夜という時間帯は人の心を暗くする。
それは日常の活動時間からくる、脳内物質の減衰に伴う生理的な現象ではあるが、そうでなくとも闇に対して根源的な恐怖を抱くのが人間というものだ。
人は死や絶望といった言葉を思い浮かべた時、闇を連想する。
逆もまた然り。人は暗闇を見つめた時、そこに何かが潜んでいるのではないか、二度と抜け出せないどこかに引き込まれるのではないかと、得体の知れない恐怖を抱く。

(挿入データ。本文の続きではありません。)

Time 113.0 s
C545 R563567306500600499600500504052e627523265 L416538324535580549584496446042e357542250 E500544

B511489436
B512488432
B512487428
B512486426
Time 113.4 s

そういう意味では、闇の中に身を置くことが常の呪術師という存在は、死を身近に享受できるような精神性が無ければ務まらないと言えるだろう。
さて、少々回りくどくなってしまったが、結局何が言いたいかと言うとだ――
――人間誰しも恐怖に打ち勝てる者ばかりではないと、要はただそれだけの話である。
◆◇◆
夜になって、坂柳有栖は一人テントの中で目を覚ました。
ポイントで購入したエアーベッドの上で横になりながら、腕時計に視線を落とすと時刻は10時32分。
(ああ……嫌な時間に、目を覚ましてしまいましたね)
予定では、次にスポットの巡回に向かうのが午前1時半頃。それに備えて日中に仮眠を取り、夜も早めに寝付いた訳だが、やはりそれがいけなかったのだろう。
まだ夜更けと呼べる時間に入って間もないというのに、有栖はやけにはっきりと目を覚ましてしまった。

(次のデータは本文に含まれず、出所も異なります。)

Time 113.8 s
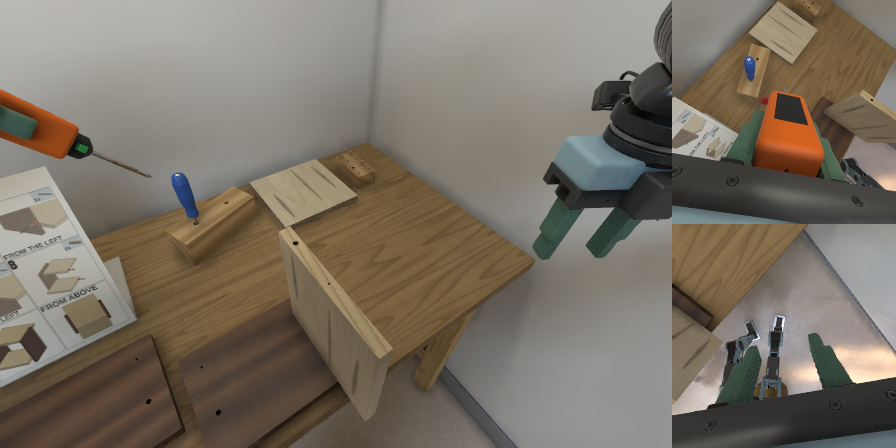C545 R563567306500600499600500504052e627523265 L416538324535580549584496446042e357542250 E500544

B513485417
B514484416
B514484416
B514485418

神室や他の女子はどうなのだろうかと思い、耳を澄ましてみると、聞こえてくるのはかすかな寝息のみ。
どうやら他の女子達は日中の疲れからか、ぐっすりと寝付いているようだ。
神室も有栖と同様、日中に仮眠をとっていたのだが、それでも寝られているのは移動の際、護に抱えられていた有栖との疲労の差か。
仕方が無いと、再び目を閉じて眠りに入ろうとする有栖。
だが、人間眠ろうと思ってすぐに眠れる筈も無く、そのまましばらく時間だけが過ぎていく。

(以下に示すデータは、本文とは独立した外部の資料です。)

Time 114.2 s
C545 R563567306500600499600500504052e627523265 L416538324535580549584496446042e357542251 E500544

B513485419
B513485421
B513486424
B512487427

こういう時、人間というのは周囲が見えない分他の感覚が鋭敏になるもので、有栖は暗闇の中、様々な音を鮮明に感じ取っていた。
テントを叩く風の音。木々が揺れる草葉の音。そして近くに何か小動物でもいるのか、地面を伝って足音にも似た小さな物音が断続的に聞こえてくる。
それら無数の音が、有栖にはたまらなく不気味だった。
ゾクリと軽く身震いし、身を抱え込むようにして縮こまる。
(……少しは改善されたと思いましたが……やはり慣れませんか)
夏油傑の一件以降、有栖には一つの変化が生じていた。
その変化とは――暗闇が苦手になったこと。
あの一件以来、有栖は夜眠るときに自室の電気を消したことは無い。
暗闇の中で一人で居ると、どうしても意識してしまうのだ。この世には、呪霊という本物の怪物が存在するということを。
そうして一度意識してしまうと、ずるずると思考がそちらの方向に引き寄せられてしまう。
この暗闇の中、本当に何もいないのか。次に明かりをつけた時、目の前に大口を開けた化け物が待ち構えているのではないか、と。
勿論、本当に近くに呪霊が居るなら有栖もその気配は感知できる。
だが、いくら呪力を感知できるようになったといっても、有栖にとってはこれまでの人生、見えないことの方が当たり前だったのだ。
本当にその感覚が正しいのか、はっきりとした自信を持つことは出来ない。
(……大丈夫……大丈夫)
ゆっくりと呼吸をしながら、言い聞かせるように心の中で呟く。
すぐ近くには神室達、他の生徒だっている。何か有れば護だって駆けつけてくれる。だから心配することなど何もないのだと。
だが皮肉なことに、そうして強く意識してしまうほど余計に眠りから遠ざかってしまう。
するとしばらくして、ふと近くの木々が大きく揺れる音が響き、有栖はビクリと身をすくませた。
大方フクロウでも飛び立ったのだろうが、そう思う一方でどうしても嫌な想像をしてしまう。
一瞬、あの時見た大猿の化物の姿がフラッシュバックしてしまい、有栖は自分の身を抱くように丸まりながら、ギュッと胸元にあるお守り袋を握り締めた。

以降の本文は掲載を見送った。